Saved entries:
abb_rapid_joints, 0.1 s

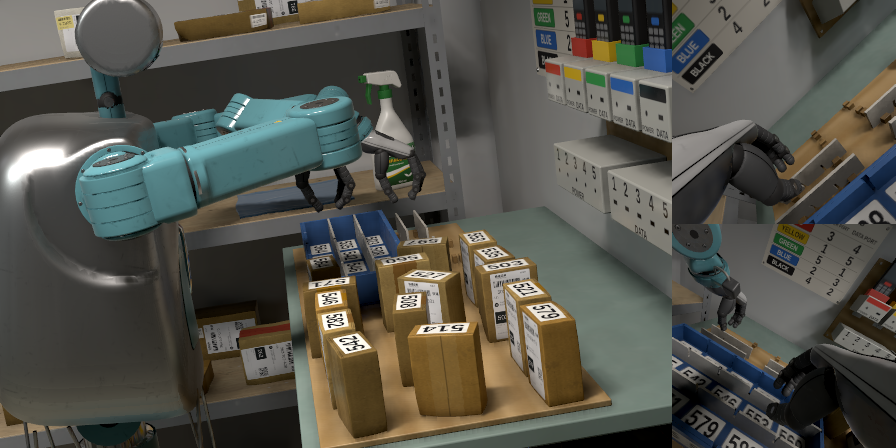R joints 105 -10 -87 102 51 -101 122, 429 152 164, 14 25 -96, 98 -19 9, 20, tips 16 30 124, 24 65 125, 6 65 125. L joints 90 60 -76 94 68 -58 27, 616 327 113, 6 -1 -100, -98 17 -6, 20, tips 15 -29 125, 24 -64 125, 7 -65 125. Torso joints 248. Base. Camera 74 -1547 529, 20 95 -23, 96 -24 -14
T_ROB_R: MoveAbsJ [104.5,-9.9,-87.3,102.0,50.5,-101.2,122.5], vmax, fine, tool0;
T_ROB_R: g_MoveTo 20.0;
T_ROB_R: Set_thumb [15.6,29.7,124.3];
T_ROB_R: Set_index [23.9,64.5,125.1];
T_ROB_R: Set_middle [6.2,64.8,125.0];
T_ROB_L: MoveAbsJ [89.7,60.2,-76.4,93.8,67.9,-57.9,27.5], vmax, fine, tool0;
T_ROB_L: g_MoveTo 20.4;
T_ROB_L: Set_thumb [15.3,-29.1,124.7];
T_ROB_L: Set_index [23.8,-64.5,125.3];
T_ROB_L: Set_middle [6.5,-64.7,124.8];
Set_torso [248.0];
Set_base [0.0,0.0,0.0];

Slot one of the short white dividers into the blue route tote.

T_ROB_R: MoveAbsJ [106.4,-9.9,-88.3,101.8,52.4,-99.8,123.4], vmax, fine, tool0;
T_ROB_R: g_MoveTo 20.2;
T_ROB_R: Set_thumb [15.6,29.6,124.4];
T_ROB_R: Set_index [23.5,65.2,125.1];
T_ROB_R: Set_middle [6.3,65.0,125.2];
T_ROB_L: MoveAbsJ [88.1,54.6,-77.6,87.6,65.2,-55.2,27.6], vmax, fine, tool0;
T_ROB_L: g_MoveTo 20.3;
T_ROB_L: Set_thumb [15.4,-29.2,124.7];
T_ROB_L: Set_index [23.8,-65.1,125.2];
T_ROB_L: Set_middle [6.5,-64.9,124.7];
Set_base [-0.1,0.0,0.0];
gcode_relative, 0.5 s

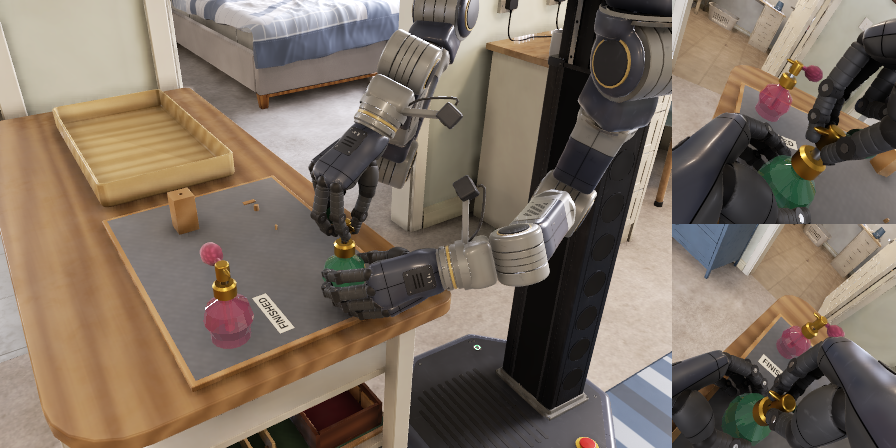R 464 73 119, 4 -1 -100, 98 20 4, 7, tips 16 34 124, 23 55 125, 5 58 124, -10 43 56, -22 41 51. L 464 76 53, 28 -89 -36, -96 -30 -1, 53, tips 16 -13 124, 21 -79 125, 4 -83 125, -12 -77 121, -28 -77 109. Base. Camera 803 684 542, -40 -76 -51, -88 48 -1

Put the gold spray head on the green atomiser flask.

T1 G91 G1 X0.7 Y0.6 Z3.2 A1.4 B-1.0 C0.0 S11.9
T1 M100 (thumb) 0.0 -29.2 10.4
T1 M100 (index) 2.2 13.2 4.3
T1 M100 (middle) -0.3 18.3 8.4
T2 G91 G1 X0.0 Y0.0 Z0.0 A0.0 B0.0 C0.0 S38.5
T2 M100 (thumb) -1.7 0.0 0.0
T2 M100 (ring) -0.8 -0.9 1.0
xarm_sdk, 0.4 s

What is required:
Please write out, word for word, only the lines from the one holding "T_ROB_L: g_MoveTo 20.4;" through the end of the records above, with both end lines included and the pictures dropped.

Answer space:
T_ROB_L: g_MoveTo 20.4;
T_ROB_L: Set_thumb [15.3,-29.1,124.7];
T_ROB_L: Set_index [23.8,-64.5,125.3];
T_ROB_L: Set_middle [6.5,-64.7,124.8];
Set_torso [248.0];
Set_base [0.0,0.0,0.0];

Slot one of the short white dividers into the blue route tote.

T_ROB_R: MoveAbsJ [106.4,-9.9,-88.3,101.8,52.4,-99.8,123.4], vmax, fine, tool0;
T_ROB_R: g_MoveTo 20.2;
T_ROB_R: Set_thumb [15.6,29.6,124.4];
T_ROB_R: Set_index [23.5,65.2,125.1];
T_ROB_R: Set_middle [6.3,65.0,125.2];
T_ROB_L: MoveAbsJ [88.1,54.6,-77.6,87.6,65.2,-55.2,27.6], vmax, fine, tool0;
T_ROB_L: g_MoveTo 20.3;
T_ROB_L: Set_thumb [15.4,-29.2,124.7];
T_ROB_L: Set_index [23.8,-65.1,125.2];
T_ROB_L: Set_middle [6.5,-64.9,124.7];
Set_base [-0.1,0.0,0.0];
gcode_relative, 0.5 s

R 464 73 119, 4 -1 -100, 98 20 4, 7, tips 16 34 124, 23 55 125, 5 58 124, -10 43 56, -22 41 51. L 464 76 53, 28 -89 -36, -96 -30 -1, 53, tips 16 -13 124, 21 -79 125, 4 -83 125, -12 -77 121, -28 -77 109. Base. Camera 803 684 542, -40 -76 -51, -88 48 -1

Put the gold spray head on the green atomiser flask.

T1 G91 G1 X0.7 Y0.6 Z3.2 A1.4 B-1.0 C0.0 S11.9
T1 M100 (thumb) 0.0 -29.2 10.4
T1 M100 (index) 2.2 13.2 4.3
T1 M100 (middle) -0.3 18.3 8.4
T2 G91 G1 X0.0 Y0.0 Z0.0 A0.0 B0.0 C0.0 S38.5
T2 M100 (thumb) -1.7 0.0 0.0
T2 M100 (ring) -0.8 -0.9 1.0
xarm_sdk, 0.4 s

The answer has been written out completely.